Thank you so much for this recipe . It looks great i will try it today ! 🙂
Try this recipe it's my favorite cake: http://no.findiagroup.com
This is such exciting news! I will be first in line for this undoubtably gorgeous cookbook. And this cake is stunning! xx
when I mix the frosting comes out uniformly lilac how does yours look streaked almost ombre
Wonderful – a cookbook with magic moments. I love your blog, the food, the light. Iris
This is the best cake I’ve ever made. Its unique and I’ll dare say fancy. Its unique ingredients make this a show stopper. How genius of you to come up with this flavor combination. Thank you, this is a pass down recipe!
AWWW thank you *SO* much Sandy! You are the sweetest! I am so glad you enjoyed the recipe!
I LOVE this cake! I made it for a wedding recently and it was a huge hit! I struggled with the baking portion though. My cakes sank! Like more than half way down and I don’t know why?! Any tips? Insight?! I made 3 batches with all the same results.
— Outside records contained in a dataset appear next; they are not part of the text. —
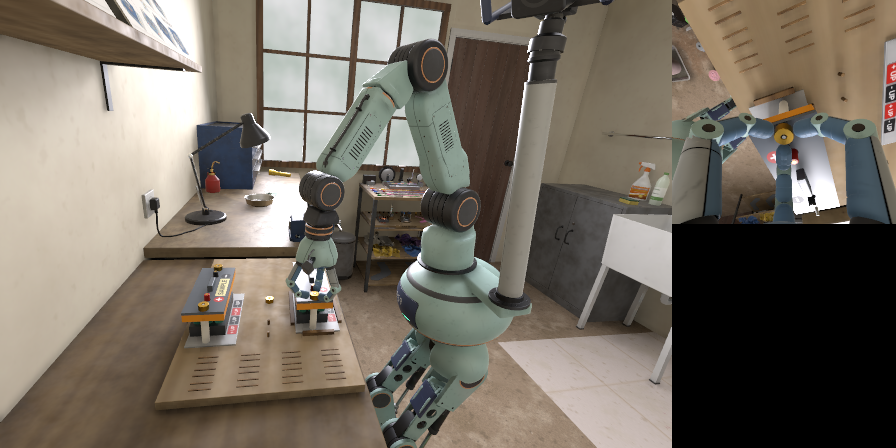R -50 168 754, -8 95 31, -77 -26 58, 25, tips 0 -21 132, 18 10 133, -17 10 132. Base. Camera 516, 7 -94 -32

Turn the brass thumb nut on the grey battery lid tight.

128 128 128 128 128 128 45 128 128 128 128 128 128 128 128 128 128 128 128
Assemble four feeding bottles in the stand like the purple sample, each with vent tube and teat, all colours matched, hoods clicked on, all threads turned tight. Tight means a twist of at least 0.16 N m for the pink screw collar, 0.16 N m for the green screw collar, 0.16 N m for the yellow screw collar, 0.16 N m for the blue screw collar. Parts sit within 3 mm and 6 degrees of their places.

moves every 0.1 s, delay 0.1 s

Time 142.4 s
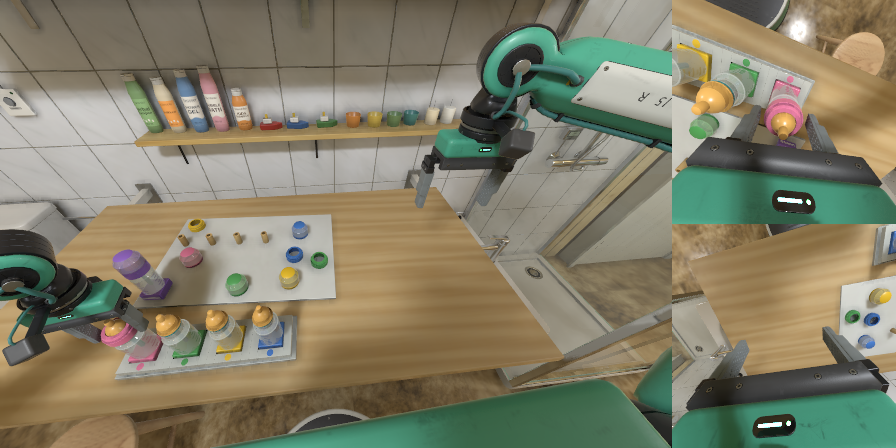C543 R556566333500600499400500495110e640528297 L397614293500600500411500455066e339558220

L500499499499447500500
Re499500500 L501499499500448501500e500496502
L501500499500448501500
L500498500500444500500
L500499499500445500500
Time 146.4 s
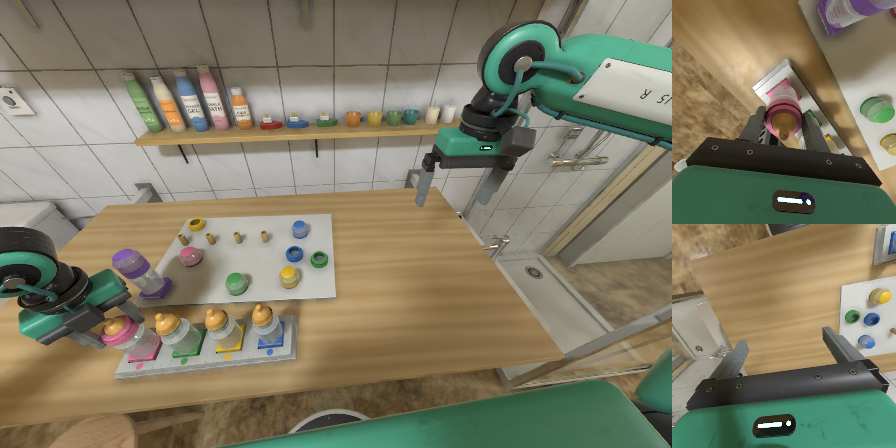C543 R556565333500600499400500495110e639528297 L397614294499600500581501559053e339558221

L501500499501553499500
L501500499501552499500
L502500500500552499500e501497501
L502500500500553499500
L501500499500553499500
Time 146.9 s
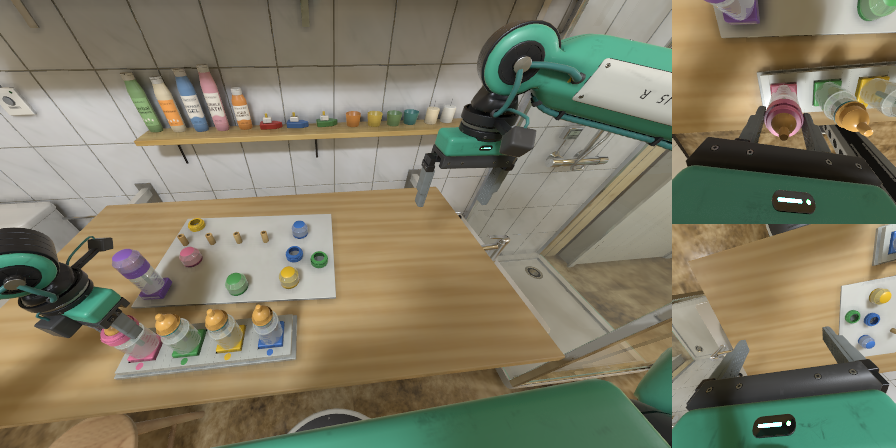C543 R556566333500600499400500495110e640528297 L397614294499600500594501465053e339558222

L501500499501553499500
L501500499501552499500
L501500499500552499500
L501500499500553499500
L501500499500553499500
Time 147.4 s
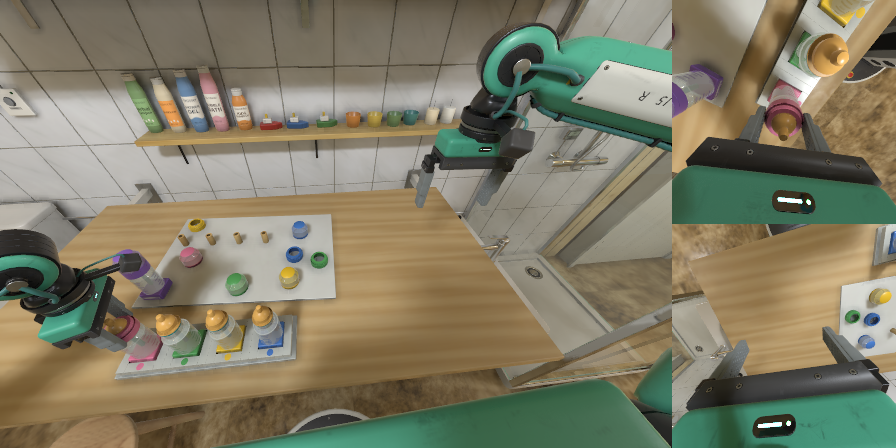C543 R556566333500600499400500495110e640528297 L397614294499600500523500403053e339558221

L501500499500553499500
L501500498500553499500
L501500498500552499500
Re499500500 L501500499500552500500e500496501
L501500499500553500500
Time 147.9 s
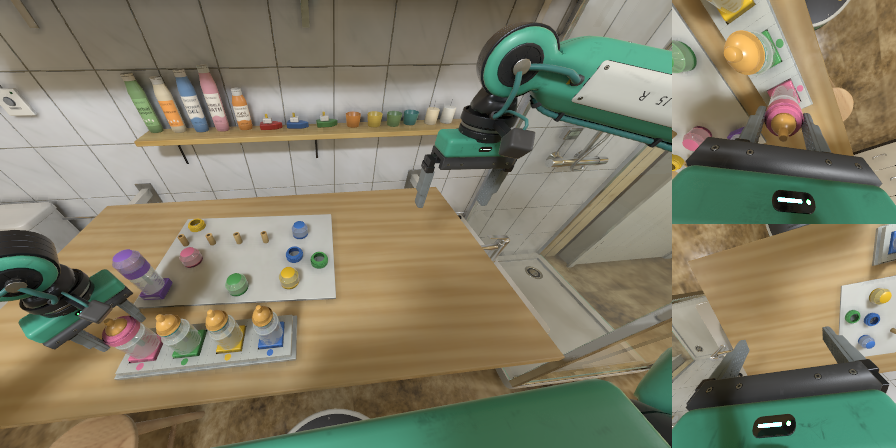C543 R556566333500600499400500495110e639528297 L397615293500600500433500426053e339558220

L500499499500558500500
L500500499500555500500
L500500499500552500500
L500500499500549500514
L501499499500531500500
I have 3 more orders for this cake and cannot afford to waste so much product!
Everything looks, elegant, delicious and original and full of art. I can imagine the tastes.
Recipe Question: The frosting recipe includes 1/2 + 2Tsp granulated sugar. But I didn’t see when to incorporate in the instructions so I added it in at the end, which gave the frosting a crunchy texture.
Most beautiful photography
The recipe calls for granulated sugar but never says when to add it in the directions. Do you even use that or just stick with the powdered sugar? Also, in the comments you mentioned using cream of tartar but that isn’t in the ingredient list OR in the directions. If you use this, how much and when do you add it in? Thanks for your response!